7. Run A Program
Once you can do all the tests shown above, you should be able to run
a program. From here on in, the instructions are lam specific.
Go back to the head node, log in as wolf, and enter the following
commands:
cat > /nnt/wolf/lamhosts
wolf01
wolf02
wolf03
wolf04
<control d> |
Go to the lam examples directory, and compile "hello.c":
mpicc -o hello hello.c
cp hello /mnt/wolf |
Then, as shown in the lam documentation, start up lam:
[wolf@wolf00 wolf]$ lamboot -v lamhosts
LAM 7.0/MPI 2 C++/ROMIO - Indiana University
n0<2572> ssi:boot:base:linear: booting n0 (wolf00)

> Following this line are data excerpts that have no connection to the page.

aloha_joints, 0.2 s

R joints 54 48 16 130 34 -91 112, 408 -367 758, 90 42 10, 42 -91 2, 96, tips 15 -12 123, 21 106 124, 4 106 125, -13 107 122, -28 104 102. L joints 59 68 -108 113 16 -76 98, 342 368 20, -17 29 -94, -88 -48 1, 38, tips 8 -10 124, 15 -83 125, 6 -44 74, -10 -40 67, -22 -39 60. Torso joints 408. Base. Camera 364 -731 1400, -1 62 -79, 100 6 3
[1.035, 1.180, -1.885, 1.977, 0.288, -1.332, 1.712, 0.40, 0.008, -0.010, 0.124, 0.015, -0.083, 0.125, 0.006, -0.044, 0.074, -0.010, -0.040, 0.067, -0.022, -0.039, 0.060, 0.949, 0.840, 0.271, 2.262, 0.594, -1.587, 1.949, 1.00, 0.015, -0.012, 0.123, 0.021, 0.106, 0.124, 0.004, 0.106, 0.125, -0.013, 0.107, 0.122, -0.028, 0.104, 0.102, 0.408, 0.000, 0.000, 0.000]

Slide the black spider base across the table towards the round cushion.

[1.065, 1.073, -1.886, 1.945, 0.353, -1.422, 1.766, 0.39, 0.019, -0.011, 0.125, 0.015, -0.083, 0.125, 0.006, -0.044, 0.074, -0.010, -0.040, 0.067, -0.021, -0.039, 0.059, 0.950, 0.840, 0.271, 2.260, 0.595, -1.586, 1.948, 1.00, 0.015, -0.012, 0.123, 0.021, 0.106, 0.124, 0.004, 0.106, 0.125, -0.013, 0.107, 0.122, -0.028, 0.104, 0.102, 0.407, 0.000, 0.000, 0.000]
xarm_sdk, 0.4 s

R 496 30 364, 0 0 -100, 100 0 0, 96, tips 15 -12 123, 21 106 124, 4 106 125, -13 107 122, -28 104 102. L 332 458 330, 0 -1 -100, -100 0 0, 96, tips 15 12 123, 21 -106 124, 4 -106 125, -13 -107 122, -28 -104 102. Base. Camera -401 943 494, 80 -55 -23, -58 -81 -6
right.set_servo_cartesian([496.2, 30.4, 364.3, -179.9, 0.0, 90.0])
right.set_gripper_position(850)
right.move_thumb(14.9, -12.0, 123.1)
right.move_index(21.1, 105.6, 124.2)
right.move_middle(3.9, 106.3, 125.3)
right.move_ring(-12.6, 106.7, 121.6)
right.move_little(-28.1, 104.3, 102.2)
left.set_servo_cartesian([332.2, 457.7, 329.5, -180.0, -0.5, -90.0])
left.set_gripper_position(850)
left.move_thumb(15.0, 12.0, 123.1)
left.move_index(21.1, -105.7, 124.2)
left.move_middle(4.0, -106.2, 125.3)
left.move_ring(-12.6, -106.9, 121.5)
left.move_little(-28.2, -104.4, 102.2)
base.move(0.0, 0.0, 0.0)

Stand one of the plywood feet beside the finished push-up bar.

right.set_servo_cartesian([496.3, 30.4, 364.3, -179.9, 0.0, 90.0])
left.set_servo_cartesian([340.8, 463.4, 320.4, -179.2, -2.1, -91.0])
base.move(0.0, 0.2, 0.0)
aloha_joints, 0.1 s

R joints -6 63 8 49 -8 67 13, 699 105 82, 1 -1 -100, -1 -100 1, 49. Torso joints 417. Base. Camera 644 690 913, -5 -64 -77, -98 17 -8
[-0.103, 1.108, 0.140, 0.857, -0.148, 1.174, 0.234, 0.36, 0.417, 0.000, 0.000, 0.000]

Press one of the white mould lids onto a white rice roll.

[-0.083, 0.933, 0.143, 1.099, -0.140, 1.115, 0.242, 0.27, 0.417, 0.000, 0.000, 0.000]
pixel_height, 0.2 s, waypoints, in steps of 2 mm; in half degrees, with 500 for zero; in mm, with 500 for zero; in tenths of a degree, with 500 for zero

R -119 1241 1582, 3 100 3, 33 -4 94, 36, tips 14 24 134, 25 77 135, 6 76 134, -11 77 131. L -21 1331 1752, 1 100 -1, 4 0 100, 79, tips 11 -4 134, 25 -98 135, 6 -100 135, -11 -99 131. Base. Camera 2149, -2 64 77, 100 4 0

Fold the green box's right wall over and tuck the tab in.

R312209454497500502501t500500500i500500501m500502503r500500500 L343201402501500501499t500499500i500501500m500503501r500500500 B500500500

n0<2572> ssi:boot:base:linear: booting n1 (wolf01)
n0<2572> ssi:boot:base:linear: booting n2 (wolf02)
n0<2572> ssi:boot:base:linear: booting n3 (wolf04)
n0<2572> ssi:boot:base:linear: finished |
So we are now finally ready to run an app. [Remember, I am using
lam; your message passing interface may have different syntax].
[wolf@wolf00 wolf]$ mpirun n0-3 /mnt/wolf/hello
Hello, world! I am 0 of 4
Hello, world! I am 3 of 4
Hello, world! I am 2 of 4
Hello, world! I am 1 of 4
[wolf@wolf00 wolf]$ |
Recall I mentioned the use of NFS above. I am telling the nodes to
all use the nfs shared directory, which will bottleneck when using a
larger number of boxes. You could easily copy the executable to each box,
and in the mpirun command, specify node local directories: mpirun n0-3
/home/wolf/hello. The prerequisite for this is to have all the files
available locally. In fact I have done this, and it worked better than
using the nfs shared executable. Of course this theory breaks down if my
cluster application needs to modify a file shared across the
cluster.